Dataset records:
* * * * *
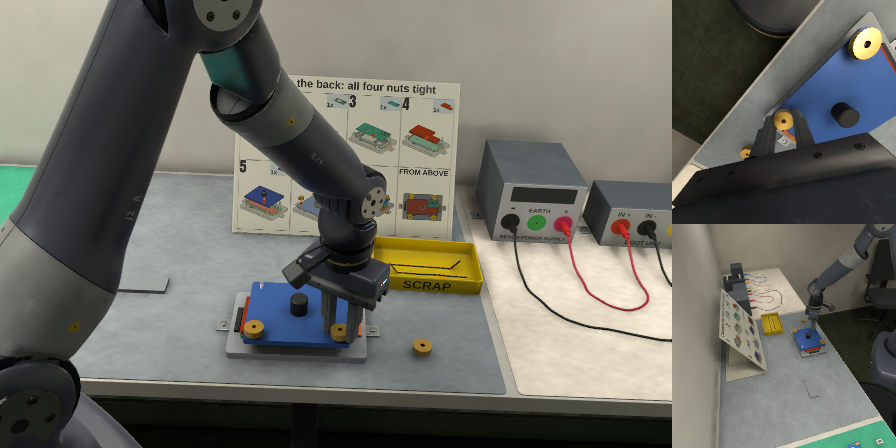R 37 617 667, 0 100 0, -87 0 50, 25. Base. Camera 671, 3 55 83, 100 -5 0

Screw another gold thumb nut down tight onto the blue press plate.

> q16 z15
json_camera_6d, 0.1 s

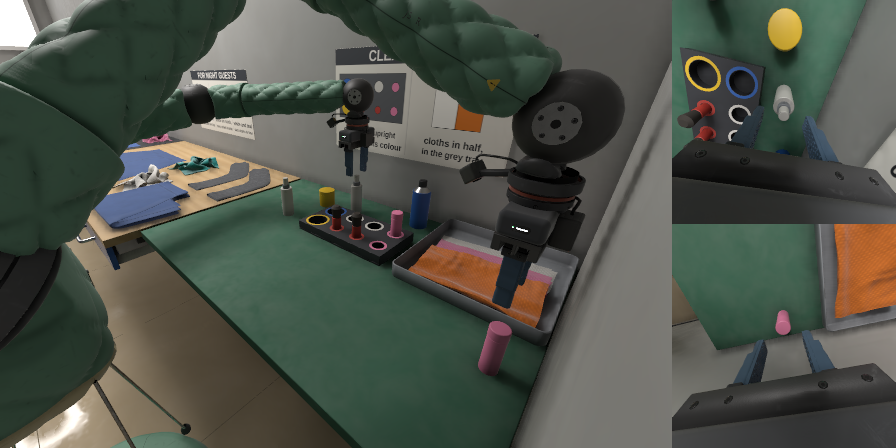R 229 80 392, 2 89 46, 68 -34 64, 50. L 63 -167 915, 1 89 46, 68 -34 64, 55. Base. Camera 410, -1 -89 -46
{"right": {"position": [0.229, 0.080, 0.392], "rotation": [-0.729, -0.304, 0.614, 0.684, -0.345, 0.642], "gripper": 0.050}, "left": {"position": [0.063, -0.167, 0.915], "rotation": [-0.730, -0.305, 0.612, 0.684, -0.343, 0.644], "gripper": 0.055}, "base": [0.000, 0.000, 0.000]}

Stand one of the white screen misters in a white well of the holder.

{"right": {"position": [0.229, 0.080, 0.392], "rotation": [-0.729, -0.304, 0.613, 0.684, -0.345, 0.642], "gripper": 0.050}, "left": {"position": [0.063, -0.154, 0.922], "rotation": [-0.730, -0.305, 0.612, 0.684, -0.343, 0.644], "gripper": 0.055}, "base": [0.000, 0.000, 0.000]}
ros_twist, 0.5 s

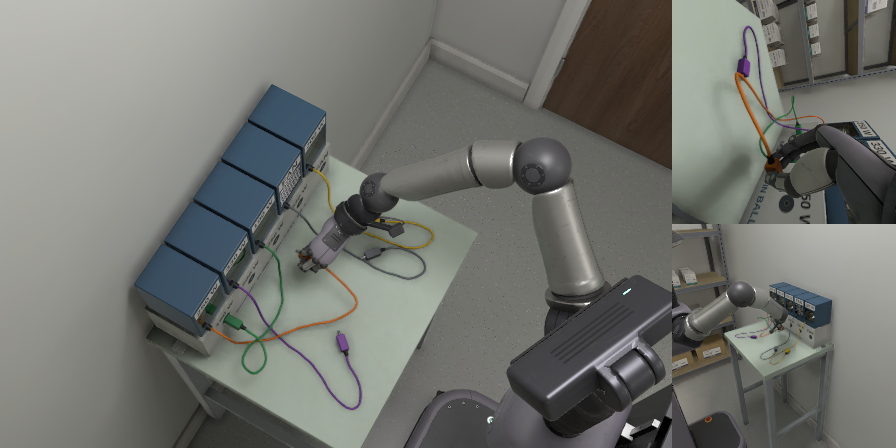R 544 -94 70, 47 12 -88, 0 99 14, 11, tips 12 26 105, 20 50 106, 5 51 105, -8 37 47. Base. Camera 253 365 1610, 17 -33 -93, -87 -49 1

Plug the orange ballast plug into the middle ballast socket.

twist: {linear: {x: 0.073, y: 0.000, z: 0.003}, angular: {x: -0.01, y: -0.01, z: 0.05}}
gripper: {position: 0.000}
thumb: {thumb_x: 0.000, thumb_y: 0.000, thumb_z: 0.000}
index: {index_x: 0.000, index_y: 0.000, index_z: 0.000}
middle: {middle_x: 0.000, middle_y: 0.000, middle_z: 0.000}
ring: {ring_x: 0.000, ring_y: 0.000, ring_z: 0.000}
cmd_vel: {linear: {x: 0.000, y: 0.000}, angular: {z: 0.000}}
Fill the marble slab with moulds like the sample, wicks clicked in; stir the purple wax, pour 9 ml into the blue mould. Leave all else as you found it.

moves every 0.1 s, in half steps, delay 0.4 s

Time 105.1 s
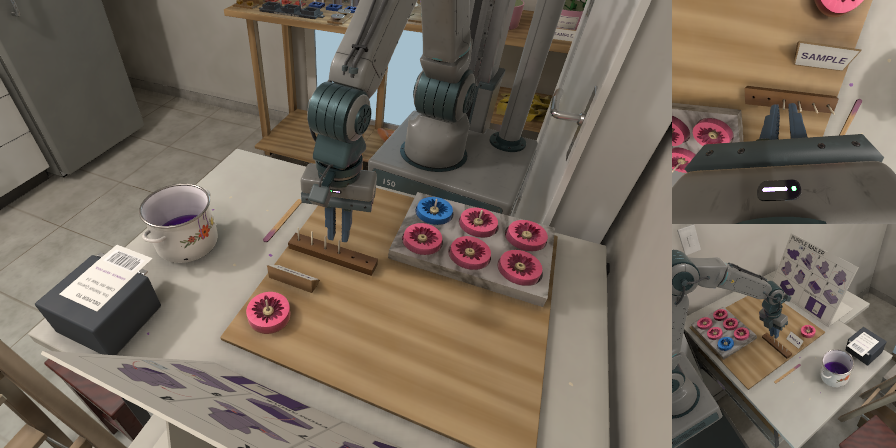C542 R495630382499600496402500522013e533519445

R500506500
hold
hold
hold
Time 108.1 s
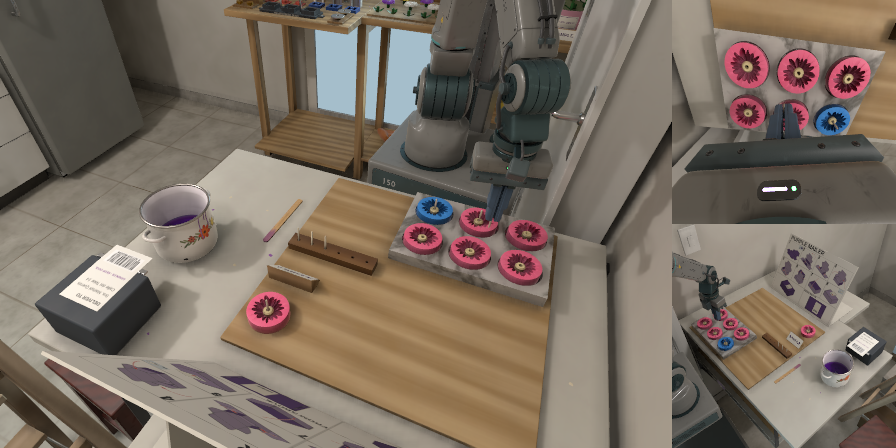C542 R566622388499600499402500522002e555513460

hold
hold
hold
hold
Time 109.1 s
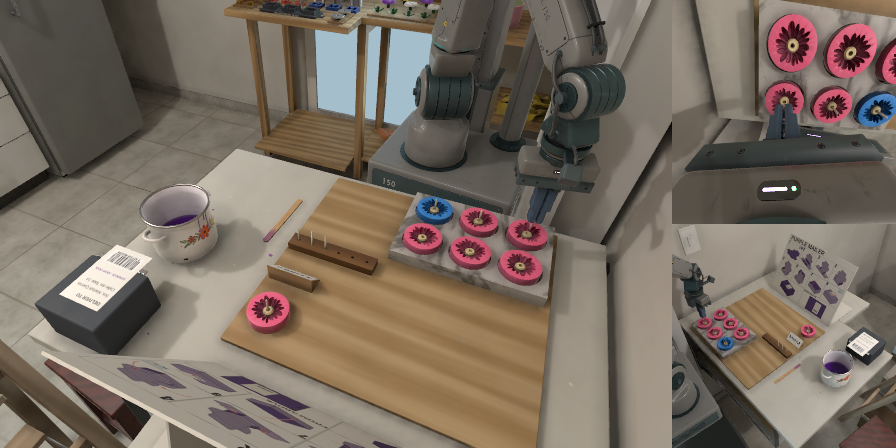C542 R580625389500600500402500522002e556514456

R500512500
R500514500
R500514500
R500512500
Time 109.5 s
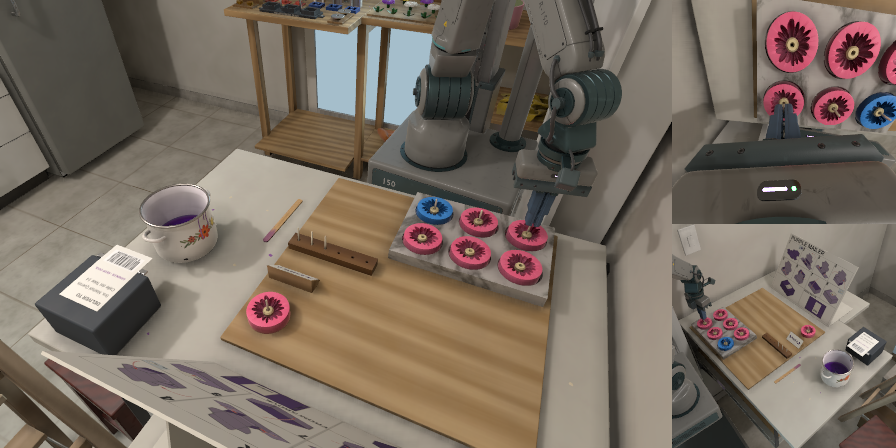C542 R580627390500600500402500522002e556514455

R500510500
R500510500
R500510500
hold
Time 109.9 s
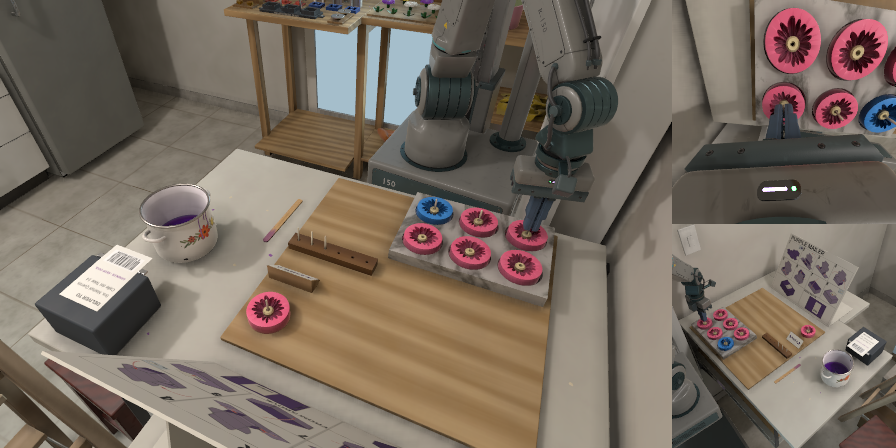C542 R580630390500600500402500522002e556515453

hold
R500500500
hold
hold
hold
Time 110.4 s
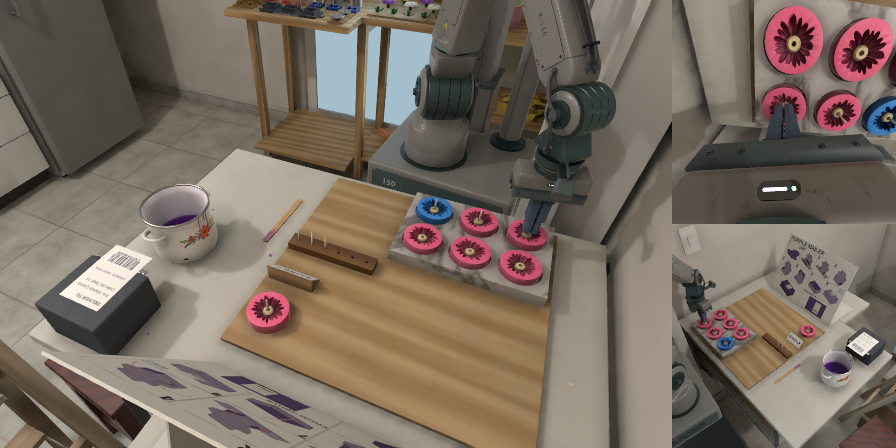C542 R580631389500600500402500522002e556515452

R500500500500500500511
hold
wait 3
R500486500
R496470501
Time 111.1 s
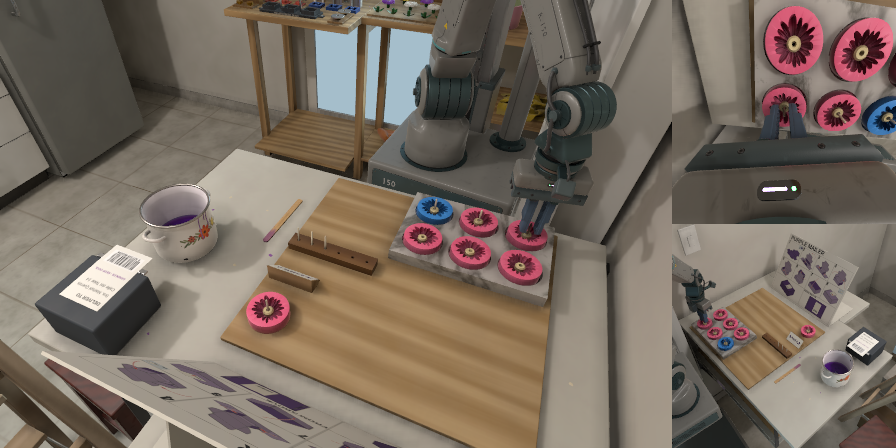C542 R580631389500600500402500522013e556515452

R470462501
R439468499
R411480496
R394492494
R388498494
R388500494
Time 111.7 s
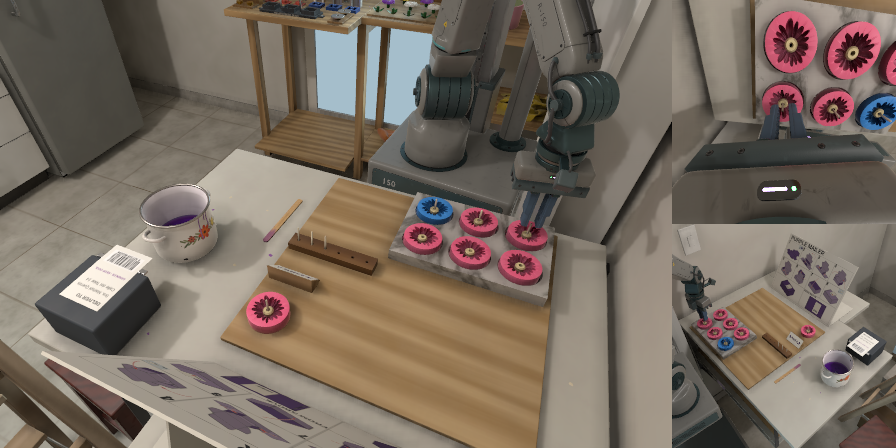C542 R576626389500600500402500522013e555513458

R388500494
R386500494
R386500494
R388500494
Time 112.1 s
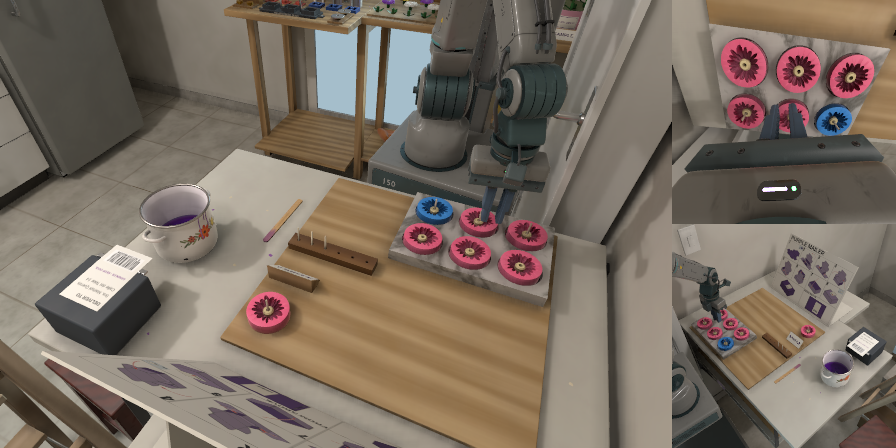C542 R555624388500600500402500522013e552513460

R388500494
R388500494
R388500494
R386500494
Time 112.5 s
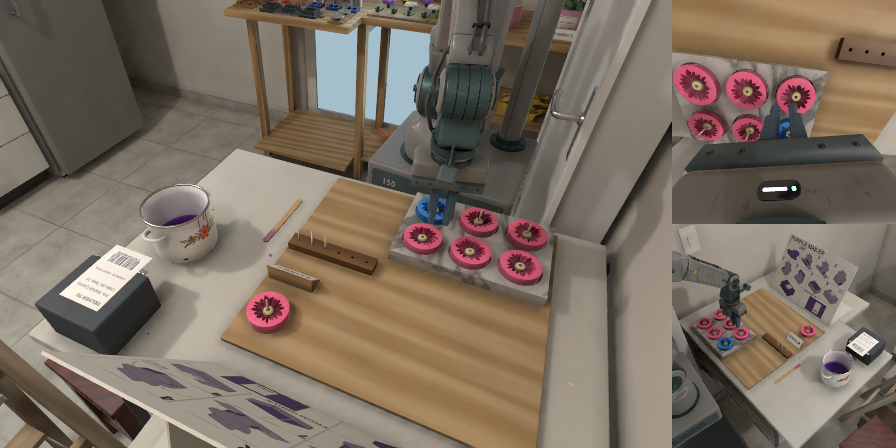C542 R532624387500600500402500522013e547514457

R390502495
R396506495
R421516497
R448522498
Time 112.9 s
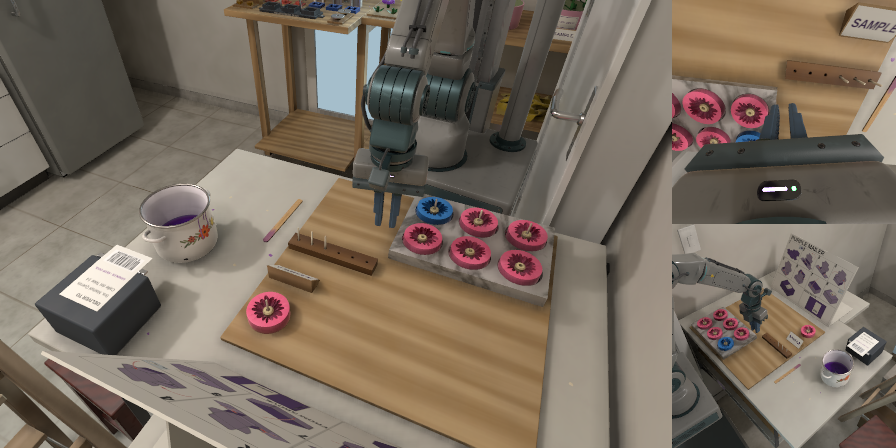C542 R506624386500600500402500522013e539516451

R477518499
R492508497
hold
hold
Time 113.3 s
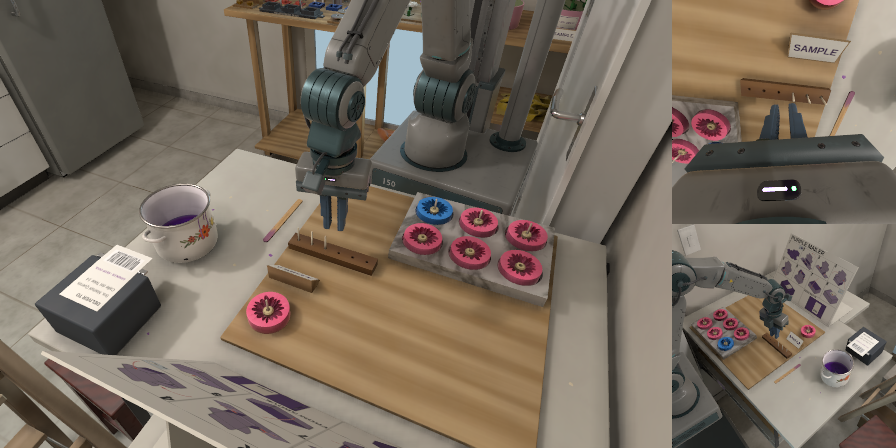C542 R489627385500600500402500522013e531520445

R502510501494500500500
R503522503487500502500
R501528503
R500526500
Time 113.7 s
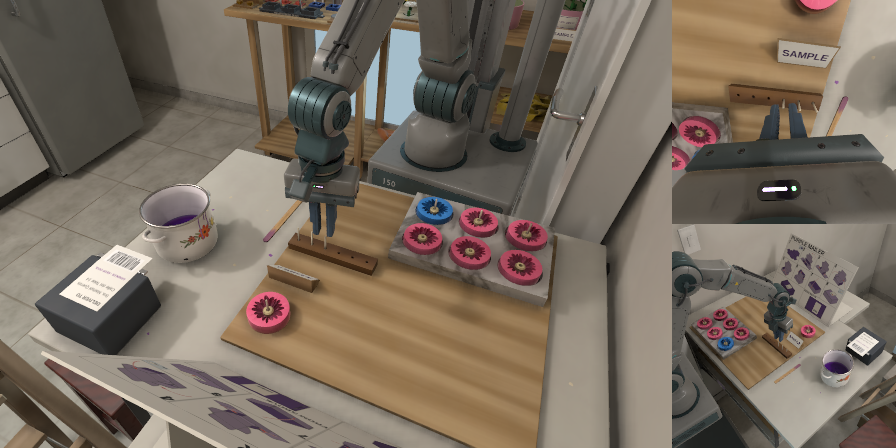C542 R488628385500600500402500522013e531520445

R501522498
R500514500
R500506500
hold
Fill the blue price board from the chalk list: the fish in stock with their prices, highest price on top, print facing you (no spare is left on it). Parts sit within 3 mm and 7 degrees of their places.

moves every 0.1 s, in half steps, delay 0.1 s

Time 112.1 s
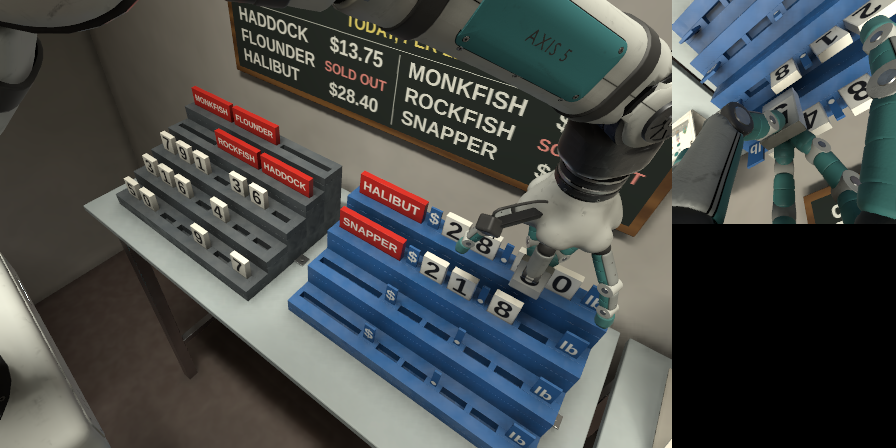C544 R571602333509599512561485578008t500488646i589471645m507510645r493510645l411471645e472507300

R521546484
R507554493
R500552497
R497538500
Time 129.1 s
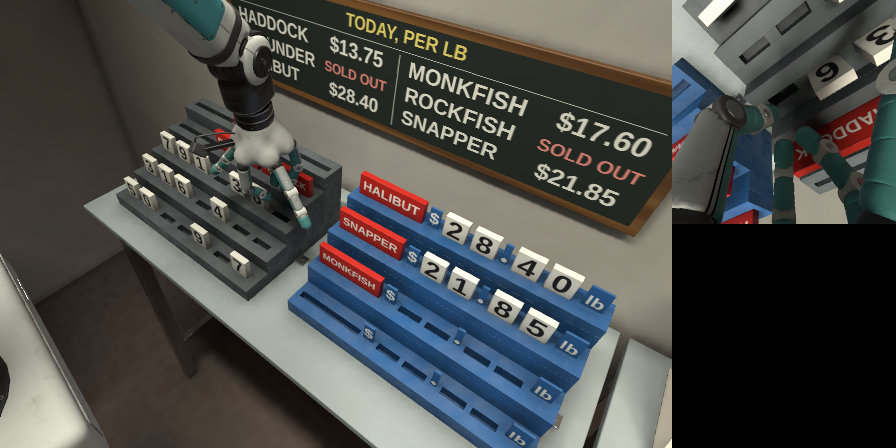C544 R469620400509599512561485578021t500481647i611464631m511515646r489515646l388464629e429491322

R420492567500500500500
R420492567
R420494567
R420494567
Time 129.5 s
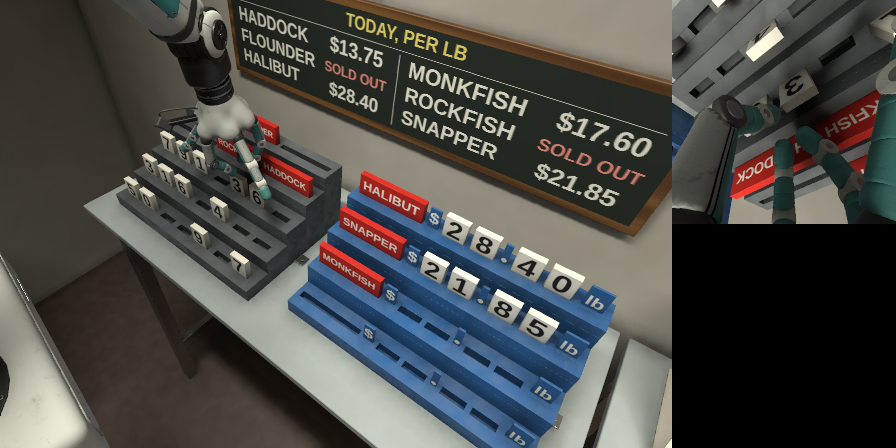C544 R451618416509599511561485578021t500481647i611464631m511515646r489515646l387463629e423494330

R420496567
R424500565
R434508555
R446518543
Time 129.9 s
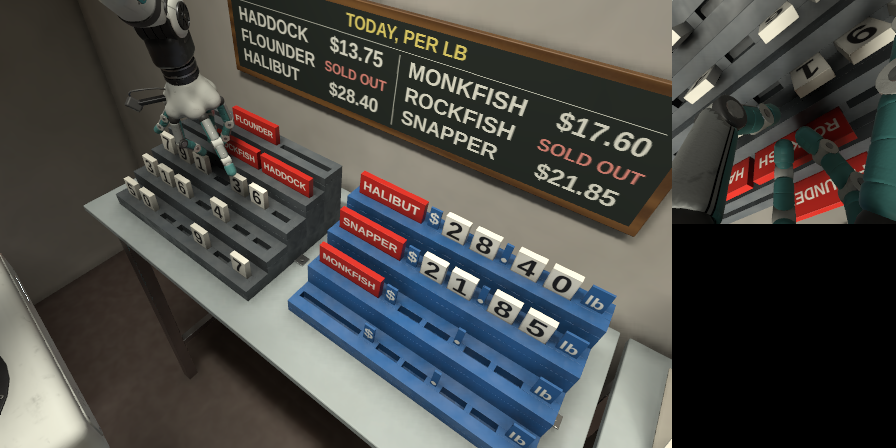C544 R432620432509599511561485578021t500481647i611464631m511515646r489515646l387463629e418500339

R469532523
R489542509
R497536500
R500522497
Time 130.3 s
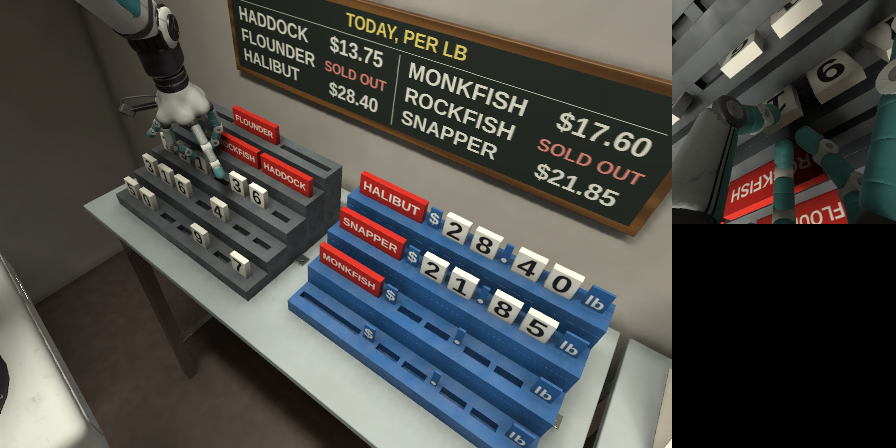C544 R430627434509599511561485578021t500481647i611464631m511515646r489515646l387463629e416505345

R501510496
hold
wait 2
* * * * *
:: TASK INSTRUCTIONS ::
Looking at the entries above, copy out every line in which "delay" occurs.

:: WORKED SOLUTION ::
moves every 0.1 s, in half steps, delay 0.4 s
moves every 0.1 s, in half steps, delay 0.1 s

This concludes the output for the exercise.